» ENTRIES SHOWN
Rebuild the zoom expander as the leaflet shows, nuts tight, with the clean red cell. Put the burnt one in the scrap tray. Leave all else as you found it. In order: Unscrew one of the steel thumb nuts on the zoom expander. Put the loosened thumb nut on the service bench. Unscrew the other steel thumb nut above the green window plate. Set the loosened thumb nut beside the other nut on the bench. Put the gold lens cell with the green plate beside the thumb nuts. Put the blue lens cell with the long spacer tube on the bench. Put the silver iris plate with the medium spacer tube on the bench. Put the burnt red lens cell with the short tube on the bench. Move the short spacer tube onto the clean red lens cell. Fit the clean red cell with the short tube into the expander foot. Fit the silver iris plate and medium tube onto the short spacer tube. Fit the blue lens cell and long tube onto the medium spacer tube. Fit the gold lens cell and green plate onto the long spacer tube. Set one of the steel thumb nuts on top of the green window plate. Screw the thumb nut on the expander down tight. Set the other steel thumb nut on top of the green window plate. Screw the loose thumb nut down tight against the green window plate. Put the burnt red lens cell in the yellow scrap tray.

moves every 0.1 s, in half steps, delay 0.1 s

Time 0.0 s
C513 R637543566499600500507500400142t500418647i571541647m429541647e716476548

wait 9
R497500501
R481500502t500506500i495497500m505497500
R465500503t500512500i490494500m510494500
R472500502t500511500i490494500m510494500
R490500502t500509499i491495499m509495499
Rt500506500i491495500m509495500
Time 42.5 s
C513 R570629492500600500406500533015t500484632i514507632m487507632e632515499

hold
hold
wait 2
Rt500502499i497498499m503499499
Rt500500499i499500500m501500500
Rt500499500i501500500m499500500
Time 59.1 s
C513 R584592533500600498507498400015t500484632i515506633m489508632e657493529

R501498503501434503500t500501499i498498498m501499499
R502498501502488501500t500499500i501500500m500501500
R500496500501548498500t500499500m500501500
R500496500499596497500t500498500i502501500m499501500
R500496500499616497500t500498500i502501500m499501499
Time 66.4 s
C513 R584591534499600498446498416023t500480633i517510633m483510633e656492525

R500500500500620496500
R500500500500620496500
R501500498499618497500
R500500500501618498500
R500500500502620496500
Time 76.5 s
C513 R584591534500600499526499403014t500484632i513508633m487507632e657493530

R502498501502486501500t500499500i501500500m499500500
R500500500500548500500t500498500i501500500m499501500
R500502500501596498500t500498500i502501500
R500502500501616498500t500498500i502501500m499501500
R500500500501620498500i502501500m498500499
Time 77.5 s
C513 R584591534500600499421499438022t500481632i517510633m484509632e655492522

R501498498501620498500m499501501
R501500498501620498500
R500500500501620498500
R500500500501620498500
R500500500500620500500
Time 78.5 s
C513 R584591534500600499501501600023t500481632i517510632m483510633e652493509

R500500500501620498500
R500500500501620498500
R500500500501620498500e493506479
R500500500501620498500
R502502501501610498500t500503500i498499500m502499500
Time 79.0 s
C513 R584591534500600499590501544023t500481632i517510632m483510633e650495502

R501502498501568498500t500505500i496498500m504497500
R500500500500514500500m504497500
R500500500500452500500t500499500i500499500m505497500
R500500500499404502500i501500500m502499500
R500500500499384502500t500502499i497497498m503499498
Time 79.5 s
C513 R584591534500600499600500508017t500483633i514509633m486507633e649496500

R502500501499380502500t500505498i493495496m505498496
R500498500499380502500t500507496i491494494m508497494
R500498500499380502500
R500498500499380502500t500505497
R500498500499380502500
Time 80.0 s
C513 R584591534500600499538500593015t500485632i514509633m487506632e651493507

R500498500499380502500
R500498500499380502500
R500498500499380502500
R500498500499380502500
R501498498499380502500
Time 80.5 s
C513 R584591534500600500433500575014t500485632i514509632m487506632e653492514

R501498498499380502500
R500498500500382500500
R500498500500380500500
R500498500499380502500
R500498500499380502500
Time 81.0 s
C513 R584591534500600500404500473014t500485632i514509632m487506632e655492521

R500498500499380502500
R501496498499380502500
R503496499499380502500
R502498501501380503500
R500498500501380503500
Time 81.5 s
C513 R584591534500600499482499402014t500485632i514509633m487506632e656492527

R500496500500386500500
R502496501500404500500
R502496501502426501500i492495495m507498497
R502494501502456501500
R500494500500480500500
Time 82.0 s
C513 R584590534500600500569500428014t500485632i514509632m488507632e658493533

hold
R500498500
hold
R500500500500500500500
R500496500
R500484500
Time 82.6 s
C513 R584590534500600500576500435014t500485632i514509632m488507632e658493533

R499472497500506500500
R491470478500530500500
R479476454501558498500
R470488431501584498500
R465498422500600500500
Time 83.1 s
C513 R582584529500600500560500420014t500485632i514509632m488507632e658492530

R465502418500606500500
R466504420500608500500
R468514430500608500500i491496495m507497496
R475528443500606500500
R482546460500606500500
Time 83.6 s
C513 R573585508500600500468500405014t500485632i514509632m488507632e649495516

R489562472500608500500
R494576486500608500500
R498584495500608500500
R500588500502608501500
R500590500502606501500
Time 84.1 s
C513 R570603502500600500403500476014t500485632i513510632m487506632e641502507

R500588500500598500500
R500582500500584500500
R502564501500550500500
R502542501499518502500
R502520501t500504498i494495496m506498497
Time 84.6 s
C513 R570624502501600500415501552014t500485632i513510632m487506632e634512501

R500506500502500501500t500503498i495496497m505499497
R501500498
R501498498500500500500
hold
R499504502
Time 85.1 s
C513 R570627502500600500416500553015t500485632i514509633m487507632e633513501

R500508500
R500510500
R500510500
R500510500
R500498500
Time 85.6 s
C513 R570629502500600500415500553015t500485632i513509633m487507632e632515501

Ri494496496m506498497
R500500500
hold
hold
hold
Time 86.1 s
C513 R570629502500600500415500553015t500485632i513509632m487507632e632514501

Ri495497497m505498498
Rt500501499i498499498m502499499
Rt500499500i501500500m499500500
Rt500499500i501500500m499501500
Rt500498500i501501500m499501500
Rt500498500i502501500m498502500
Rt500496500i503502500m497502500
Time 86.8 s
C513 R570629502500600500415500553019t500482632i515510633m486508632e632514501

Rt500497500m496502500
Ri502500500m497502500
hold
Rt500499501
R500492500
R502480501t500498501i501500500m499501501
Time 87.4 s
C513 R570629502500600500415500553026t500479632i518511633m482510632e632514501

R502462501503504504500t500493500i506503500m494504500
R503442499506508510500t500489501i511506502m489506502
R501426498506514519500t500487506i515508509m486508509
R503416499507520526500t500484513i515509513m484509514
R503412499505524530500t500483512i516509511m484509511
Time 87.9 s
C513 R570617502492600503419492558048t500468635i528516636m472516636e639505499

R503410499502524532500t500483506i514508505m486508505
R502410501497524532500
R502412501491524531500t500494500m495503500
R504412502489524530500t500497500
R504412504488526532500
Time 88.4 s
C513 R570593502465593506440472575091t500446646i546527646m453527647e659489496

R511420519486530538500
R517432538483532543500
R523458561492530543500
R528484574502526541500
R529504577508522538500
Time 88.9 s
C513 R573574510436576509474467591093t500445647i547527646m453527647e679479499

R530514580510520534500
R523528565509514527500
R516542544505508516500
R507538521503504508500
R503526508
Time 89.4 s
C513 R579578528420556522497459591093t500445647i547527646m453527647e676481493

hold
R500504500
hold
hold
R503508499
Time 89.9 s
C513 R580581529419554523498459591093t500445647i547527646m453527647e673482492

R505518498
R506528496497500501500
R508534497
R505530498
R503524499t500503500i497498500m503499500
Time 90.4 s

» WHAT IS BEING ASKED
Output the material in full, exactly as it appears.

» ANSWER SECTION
Rebuild the zoom expander as the leaflet shows, nuts tight, with the clean red cell. Put the burnt one in the scrap tray. Leave all else as you found it. In order: Unscrew one of the steel thumb nuts on the zoom expander. Put the loosened thumb nut on the service bench. Unscrew the other steel thumb nut above the green window plate. Set the loosened thumb nut beside the other nut on the bench. Put the gold lens cell with the green plate beside the thumb nuts. Put the blue lens cell with the long spacer tube on the bench. Put the silver iris plate with the medium spacer tube on the bench. Put the burnt red lens cell with the short tube on the bench. Move the short spacer tube onto the clean red lens cell. Fit the clean red cell with the short tube into the expander foot. Fit the silver iris plate and medium tube onto the short spacer tube. Fit the blue lens cell and long tube onto the medium spacer tube. Fit the gold lens cell and green plate onto the long spacer tube. Set one of the steel thumb nuts on top of the green window plate. Screw the thumb nut on the expander down tight. Set the other steel thumb nut on top of the green window plate. Screw the loose thumb nut down tight against the green window plate. Put the burnt red lens cell in the yellow scrap tray.

moves every 0.1 s, in half steps, delay 0.1 s

Time 0.0 s
C513 R637543566499600500507500400142t500418647i571541647m429541647e716476548

wait 9
R497500501
R481500502t500506500i495497500m505497500
R465500503t500512500i490494500m510494500
R472500502t500511500i490494500m510494500
R490500502t500509499i491495499m509495499
Rt500506500i491495500m509495500
Time 42.5 s
C513 R570629492500600500406500533015t500484632i514507632m487507632e632515499

hold
hold
wait 2
Rt500502499i497498499m503499499
Rt500500499i499500500m501500500
Rt500499500i501500500m499500500
Time 59.1 s
C513 R584592533500600498507498400015t500484632i515506633m489508632e657493529

R501498503501434503500t500501499i498498498m501499499
R502498501502488501500t500499500i501500500m500501500
R500496500501548498500t500499500m500501500
R500496500499596497500t500498500i502501500m499501500
R500496500499616497500t500498500i502501500m499501499
Time 66.4 s
C513 R584591534499600498446498416023t500480633i517510633m483510633e656492525

R500500500500620496500
R500500500500620496500
R501500498499618497500
R500500500501618498500
R500500500502620496500
Time 76.5 s
C513 R584591534500600499526499403014t500484632i513508633m487507632e657493530

R502498501502486501500t500499500i501500500m499500500
R500500500500548500500t500498500i501500500m499501500
R500502500501596498500t500498500i502501500
R500502500501616498500t500498500i502501500m499501500
R500500500501620498500i502501500m498500499
Time 77.5 s
C513 R584591534500600499421499438022t500481632i517510633m484509632e655492522

R501498498501620498500m499501501
R501500498501620498500
R500500500501620498500
R500500500501620498500
R500500500500620500500
Time 78.5 s
C513 R584591534500600499501501600023t500481632i517510632m483510633e652493509

R500500500501620498500
R500500500501620498500
R500500500501620498500e493506479
R500500500501620498500
R502502501501610498500t500503500i498499500m502499500
Time 79.0 s
C513 R584591534500600499590501544023t500481632i517510632m483510633e650495502

R501502498501568498500t500505500i496498500m504497500
R500500500500514500500m504497500
R500500500500452500500t500499500i500499500m505497500
R500500500499404502500i501500500m502499500
R500500500499384502500t500502499i497497498m503499498
Time 79.5 s
C513 R584591534500600499600500508017t500483633i514509633m486507633e649496500

R502500501499380502500t500505498i493495496m505498496
R500498500499380502500t500507496i491494494m508497494
R500498500499380502500
R500498500499380502500t500505497
R500498500499380502500
Time 80.0 s
C513 R584591534500600499538500593015t500485632i514509633m487506632e651493507

R500498500499380502500
R500498500499380502500
R500498500499380502500
R500498500499380502500
R501498498499380502500
Time 80.5 s
C513 R584591534500600500433500575014t500485632i514509632m487506632e653492514

R501498498499380502500
R500498500500382500500
R500498500500380500500
R500498500499380502500
R500498500499380502500
Time 81.0 s
C513 R584591534500600500404500473014t500485632i514509632m487506632e655492521

R500498500499380502500
R501496498499380502500
R503496499499380502500
R502498501501380503500
R500498500501380503500
Time 81.5 s
C513 R584591534500600499482499402014t500485632i514509633m487506632e656492527

R500496500500386500500
R502496501500404500500
R502496501502426501500i492495495m507498497
R502494501502456501500
R500494500500480500500
Time 82.0 s
C513 R584590534500600500569500428014t500485632i514509632m488507632e658493533

hold
R500498500
hold
R500500500500500500500
R500496500
R500484500
Time 82.6 s
C513 R584590534500600500576500435014t500485632i514509632m488507632e658493533

R499472497500506500500
R491470478500530500500
R479476454501558498500
R470488431501584498500
R465498422500600500500
Time 83.1 s
C513 R582584529500600500560500420014t500485632i514509632m488507632e658492530

R465502418500606500500
R466504420500608500500
R468514430500608500500i491496495m507497496
R475528443500606500500
R482546460500606500500
Time 83.6 s
C513 R573585508500600500468500405014t500485632i514509632m488507632e649495516

R489562472500608500500
R494576486500608500500
R498584495500608500500
R500588500502608501500
R500590500502606501500
Time 84.1 s
C513 R570603502500600500403500476014t500485632i513510632m487506632e641502507

R500588500500598500500
R500582500500584500500
R502564501500550500500
R502542501499518502500
R502520501t500504498i494495496m506498497
Time 84.6 s
C513 R570624502501600500415501552014t500485632i513510632m487506632e634512501

R500506500502500501500t500503498i495496497m505499497
R501500498
R501498498500500500500
hold
R499504502
Time 85.1 s
C513 R570627502500600500416500553015t500485632i514509633m487507632e633513501

R500508500
R500510500
R500510500
R500510500
R500498500
Time 85.6 s
C513 R570629502500600500415500553015t500485632i513509633m487507632e632515501

Ri494496496m506498497
R500500500
hold
hold
hold
Time 86.1 s
C513 R570629502500600500415500553015t500485632i513509632m487507632e632514501

Ri495497497m505498498
Rt500501499i498499498m502499499
Rt500499500i501500500m499500500
Rt500499500i501500500m499501500
Rt500498500i501501500m499501500
Rt500498500i502501500m498502500
Rt500496500i503502500m497502500
Time 86.8 s
C513 R570629502500600500415500553019t500482632i515510633m486508632e632514501

Rt500497500m496502500
Ri502500500m497502500
hold
Rt500499501
R500492500
R502480501t500498501i501500500m499501501
Time 87.4 s
C513 R570629502500600500415500553026t500479632i518511633m482510632e632514501

R502462501503504504500t500493500i506503500m494504500
R503442499506508510500t500489501i511506502m489506502
R501426498506514519500t500487506i515508509m486508509
R503416499507520526500t500484513i515509513m484509514
R503412499505524530500t500483512i516509511m484509511
Time 87.9 s
C513 R570617502492600503419492558048t500468635i528516636m472516636e639505499

R503410499502524532500t500483506i514508505m486508505
R502410501497524532500
R502412501491524531500t500494500m495503500
R504412502489524530500t500497500
R504412504488526532500
Time 88.4 s
C513 R570593502465593506440472575091t500446646i546527646m453527647e659489496

R511420519486530538500
R517432538483532543500
R523458561492530543500
R528484574502526541500
R529504577508522538500
Time 88.9 s
C513 R573574510436576509474467591093t500445647i547527646m453527647e679479499

R530514580510520534500
R523528565509514527500
R516542544505508516500
R507538521503504508500
R503526508
Time 89.4 s
C513 R579578528420556522497459591093t500445647i547527646m453527647e676481493

hold
R500504500
hold
hold
R503508499
Time 89.9 s
C513 R580581529419554523498459591093t500445647i547527646m453527647e673482492

R505518498
R506528496497500501500
R508534497
R505530498
R503524499t500503500i497498500m503499500
Time 90.4 s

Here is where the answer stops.